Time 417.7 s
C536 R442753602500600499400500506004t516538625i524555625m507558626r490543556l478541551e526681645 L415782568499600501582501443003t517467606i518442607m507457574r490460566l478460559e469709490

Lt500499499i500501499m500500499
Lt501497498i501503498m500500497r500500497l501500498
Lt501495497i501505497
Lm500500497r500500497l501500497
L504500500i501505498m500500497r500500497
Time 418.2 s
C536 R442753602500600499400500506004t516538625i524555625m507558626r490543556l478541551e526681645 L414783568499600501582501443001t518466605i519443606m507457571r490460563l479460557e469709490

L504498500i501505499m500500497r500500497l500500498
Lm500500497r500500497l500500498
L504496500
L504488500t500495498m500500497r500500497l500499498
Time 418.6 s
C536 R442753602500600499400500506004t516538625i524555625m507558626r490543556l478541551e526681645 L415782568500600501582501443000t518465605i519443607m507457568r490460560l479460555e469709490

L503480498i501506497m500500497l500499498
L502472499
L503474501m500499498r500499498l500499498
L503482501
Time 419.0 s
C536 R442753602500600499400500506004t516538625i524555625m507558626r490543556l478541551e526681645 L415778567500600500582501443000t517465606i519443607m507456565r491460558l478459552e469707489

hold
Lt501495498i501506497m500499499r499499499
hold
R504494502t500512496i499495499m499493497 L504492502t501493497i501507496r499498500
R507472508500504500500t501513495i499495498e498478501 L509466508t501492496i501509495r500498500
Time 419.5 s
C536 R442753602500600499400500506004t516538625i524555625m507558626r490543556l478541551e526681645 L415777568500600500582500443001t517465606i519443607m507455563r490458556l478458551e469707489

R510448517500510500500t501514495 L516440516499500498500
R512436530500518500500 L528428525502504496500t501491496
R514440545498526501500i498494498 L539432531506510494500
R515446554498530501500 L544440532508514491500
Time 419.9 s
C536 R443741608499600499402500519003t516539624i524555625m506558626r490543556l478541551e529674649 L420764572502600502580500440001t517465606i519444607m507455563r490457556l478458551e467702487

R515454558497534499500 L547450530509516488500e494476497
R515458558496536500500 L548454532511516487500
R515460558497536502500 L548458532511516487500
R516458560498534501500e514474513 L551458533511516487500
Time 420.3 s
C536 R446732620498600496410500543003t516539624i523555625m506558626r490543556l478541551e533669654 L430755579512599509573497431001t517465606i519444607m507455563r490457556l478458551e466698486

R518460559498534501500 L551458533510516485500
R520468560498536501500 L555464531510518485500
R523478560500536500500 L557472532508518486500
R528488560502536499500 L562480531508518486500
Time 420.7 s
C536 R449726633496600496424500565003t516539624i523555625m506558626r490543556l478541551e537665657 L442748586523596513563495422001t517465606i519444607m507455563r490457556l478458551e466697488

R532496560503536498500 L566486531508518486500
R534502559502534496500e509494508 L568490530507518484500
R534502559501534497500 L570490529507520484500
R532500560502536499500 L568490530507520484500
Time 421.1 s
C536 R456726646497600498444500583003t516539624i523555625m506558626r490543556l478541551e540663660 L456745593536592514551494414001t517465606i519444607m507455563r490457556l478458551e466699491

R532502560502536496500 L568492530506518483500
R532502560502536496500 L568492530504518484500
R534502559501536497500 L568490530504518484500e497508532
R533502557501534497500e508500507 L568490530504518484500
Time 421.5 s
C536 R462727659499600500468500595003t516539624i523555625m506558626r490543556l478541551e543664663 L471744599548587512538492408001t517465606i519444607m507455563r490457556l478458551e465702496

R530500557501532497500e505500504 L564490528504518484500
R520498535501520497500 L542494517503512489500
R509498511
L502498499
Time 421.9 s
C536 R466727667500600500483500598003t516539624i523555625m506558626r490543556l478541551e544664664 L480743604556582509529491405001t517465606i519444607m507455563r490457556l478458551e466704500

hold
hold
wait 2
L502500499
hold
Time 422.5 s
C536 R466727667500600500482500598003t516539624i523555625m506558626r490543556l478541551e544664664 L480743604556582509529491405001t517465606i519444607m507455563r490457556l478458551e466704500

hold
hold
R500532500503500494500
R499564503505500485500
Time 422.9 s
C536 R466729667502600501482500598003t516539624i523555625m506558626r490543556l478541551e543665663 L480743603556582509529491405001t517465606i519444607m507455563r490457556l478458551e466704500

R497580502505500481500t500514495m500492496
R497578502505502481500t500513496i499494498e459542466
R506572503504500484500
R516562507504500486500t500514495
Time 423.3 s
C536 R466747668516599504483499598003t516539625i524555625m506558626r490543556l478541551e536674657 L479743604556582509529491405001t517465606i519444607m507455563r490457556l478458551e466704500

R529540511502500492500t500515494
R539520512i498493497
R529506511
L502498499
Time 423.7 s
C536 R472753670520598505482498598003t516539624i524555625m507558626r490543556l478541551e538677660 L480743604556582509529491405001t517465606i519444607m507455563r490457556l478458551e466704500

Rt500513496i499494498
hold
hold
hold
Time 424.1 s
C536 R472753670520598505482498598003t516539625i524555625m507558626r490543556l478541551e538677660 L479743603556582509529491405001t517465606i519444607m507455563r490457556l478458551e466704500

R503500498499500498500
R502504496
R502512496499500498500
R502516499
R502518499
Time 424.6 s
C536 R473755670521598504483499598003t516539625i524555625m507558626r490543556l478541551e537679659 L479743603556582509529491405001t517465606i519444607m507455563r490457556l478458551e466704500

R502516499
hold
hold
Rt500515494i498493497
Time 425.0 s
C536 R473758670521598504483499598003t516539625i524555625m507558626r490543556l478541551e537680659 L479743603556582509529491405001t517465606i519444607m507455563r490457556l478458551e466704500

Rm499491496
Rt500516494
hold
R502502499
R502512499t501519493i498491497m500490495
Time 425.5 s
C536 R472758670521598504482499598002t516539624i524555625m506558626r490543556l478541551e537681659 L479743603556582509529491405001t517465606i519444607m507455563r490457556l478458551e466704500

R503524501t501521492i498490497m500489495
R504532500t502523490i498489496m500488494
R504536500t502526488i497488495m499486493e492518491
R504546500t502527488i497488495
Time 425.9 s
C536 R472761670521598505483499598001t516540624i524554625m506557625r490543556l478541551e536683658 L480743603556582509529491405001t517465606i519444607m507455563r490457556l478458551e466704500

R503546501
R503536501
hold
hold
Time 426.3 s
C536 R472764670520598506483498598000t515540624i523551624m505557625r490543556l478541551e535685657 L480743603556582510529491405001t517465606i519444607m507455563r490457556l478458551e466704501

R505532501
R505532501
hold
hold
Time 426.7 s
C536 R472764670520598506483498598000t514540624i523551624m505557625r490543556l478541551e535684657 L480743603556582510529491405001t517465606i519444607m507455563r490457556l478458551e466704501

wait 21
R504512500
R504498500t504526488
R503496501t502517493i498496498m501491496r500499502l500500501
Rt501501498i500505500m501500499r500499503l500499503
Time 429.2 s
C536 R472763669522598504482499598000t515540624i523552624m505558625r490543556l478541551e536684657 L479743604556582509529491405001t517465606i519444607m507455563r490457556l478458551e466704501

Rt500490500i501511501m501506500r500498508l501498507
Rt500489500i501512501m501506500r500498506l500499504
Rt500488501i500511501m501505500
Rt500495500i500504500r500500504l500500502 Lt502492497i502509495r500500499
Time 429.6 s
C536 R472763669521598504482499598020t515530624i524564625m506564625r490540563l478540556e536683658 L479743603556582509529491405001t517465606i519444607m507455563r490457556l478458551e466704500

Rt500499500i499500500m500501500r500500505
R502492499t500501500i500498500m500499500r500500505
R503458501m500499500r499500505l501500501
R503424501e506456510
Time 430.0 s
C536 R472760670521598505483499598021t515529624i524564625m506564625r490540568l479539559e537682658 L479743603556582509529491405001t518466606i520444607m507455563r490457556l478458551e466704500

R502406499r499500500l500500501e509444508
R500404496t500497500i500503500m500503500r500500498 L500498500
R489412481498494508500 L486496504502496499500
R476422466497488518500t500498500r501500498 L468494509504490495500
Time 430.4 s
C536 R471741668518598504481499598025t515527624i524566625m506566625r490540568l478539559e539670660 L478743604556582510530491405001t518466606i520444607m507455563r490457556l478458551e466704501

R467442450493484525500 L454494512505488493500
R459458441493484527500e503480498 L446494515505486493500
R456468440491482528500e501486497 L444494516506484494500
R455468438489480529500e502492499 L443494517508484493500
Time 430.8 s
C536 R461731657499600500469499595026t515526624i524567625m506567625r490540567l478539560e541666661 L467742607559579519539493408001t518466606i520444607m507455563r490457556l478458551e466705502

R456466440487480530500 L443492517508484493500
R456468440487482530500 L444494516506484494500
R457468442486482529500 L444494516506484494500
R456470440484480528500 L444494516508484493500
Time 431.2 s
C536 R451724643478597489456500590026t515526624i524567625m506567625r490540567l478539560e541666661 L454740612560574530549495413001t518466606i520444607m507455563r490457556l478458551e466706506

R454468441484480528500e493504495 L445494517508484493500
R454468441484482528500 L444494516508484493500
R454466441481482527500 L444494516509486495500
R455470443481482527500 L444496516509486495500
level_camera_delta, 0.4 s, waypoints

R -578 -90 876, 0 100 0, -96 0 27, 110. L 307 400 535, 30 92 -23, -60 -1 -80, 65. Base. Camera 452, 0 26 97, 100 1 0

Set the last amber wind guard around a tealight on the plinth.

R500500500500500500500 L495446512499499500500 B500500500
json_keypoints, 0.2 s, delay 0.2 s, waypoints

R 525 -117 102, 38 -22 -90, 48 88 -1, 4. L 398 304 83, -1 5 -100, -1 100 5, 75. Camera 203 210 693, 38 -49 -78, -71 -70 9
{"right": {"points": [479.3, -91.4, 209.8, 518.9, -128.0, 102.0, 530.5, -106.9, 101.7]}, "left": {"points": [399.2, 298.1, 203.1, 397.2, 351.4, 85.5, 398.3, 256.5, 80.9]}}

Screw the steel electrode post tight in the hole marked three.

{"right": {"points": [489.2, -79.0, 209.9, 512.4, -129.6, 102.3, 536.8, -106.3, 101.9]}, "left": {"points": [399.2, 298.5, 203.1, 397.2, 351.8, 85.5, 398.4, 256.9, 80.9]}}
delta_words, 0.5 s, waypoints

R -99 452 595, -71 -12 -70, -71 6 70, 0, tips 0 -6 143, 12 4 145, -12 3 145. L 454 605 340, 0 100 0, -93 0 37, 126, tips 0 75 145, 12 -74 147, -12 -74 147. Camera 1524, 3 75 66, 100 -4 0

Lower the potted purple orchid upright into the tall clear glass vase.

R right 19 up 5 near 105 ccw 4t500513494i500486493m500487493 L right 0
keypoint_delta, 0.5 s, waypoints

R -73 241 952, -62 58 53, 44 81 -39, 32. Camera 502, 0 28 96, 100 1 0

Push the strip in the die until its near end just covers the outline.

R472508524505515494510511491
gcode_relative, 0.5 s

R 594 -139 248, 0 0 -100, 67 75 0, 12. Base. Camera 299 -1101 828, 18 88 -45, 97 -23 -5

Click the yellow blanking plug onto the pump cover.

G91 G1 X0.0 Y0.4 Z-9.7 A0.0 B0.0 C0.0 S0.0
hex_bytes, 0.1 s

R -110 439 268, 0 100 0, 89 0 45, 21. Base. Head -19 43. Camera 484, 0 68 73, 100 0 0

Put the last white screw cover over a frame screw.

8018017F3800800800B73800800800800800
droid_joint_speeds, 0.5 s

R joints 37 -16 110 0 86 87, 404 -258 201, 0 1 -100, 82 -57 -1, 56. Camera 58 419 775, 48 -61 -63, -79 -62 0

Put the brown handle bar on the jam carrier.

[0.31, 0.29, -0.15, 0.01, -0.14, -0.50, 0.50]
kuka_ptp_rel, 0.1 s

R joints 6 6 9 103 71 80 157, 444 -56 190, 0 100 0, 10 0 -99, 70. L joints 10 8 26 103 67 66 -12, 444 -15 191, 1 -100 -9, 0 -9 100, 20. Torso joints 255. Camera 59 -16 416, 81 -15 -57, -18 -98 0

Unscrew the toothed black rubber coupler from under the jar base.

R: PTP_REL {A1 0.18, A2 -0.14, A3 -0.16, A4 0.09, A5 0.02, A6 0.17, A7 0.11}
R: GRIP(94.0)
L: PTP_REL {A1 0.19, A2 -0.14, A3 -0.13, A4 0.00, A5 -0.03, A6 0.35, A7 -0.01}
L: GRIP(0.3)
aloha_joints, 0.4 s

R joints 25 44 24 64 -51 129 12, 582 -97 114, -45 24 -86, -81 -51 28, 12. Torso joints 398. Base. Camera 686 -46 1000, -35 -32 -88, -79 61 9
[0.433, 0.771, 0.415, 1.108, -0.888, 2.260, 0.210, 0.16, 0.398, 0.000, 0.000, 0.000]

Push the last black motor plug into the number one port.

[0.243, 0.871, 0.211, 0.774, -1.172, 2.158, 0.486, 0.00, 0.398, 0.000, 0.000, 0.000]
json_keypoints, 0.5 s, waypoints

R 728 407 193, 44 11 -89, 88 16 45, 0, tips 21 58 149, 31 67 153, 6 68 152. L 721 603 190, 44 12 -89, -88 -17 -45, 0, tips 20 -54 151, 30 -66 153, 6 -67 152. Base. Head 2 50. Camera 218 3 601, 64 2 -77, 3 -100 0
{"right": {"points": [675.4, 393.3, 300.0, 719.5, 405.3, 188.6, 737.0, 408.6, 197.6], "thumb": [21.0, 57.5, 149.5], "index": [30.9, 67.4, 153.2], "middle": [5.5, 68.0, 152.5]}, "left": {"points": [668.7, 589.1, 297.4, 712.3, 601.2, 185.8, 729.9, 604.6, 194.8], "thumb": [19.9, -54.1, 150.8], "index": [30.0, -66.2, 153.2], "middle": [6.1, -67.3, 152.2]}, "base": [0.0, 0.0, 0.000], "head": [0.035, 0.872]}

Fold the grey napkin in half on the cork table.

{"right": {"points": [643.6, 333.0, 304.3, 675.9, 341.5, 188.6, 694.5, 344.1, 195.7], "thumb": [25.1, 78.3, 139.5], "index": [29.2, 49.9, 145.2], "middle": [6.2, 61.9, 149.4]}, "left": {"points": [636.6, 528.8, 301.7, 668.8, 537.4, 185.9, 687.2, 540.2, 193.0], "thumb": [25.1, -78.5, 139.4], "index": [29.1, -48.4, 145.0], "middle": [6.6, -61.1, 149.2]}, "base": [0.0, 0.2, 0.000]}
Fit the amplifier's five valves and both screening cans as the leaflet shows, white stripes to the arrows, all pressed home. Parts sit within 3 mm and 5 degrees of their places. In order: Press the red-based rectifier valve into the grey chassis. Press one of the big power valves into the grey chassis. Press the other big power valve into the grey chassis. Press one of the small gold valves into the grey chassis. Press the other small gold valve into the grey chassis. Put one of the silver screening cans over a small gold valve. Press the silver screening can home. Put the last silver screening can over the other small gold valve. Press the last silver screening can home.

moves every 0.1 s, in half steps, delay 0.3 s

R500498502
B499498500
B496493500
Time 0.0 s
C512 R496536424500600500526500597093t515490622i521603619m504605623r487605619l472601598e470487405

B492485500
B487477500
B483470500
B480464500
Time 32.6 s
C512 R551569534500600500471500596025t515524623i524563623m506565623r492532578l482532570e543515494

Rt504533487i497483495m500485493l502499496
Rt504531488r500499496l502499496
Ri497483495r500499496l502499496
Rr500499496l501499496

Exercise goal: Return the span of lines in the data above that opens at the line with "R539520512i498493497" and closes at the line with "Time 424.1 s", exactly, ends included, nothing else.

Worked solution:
R539520512i498493497
R529506511
L502498499
Time 423.7 s
C536 R472753670520598505482498598003t516539624i524555625m507558626r490543556l478541551e538677660 L480743604556582509529491405001t517465606i519444607m507455563r490457556l478458551e466704500

Rt500513496i499494498
hold
hold
hold
Time 424.1 s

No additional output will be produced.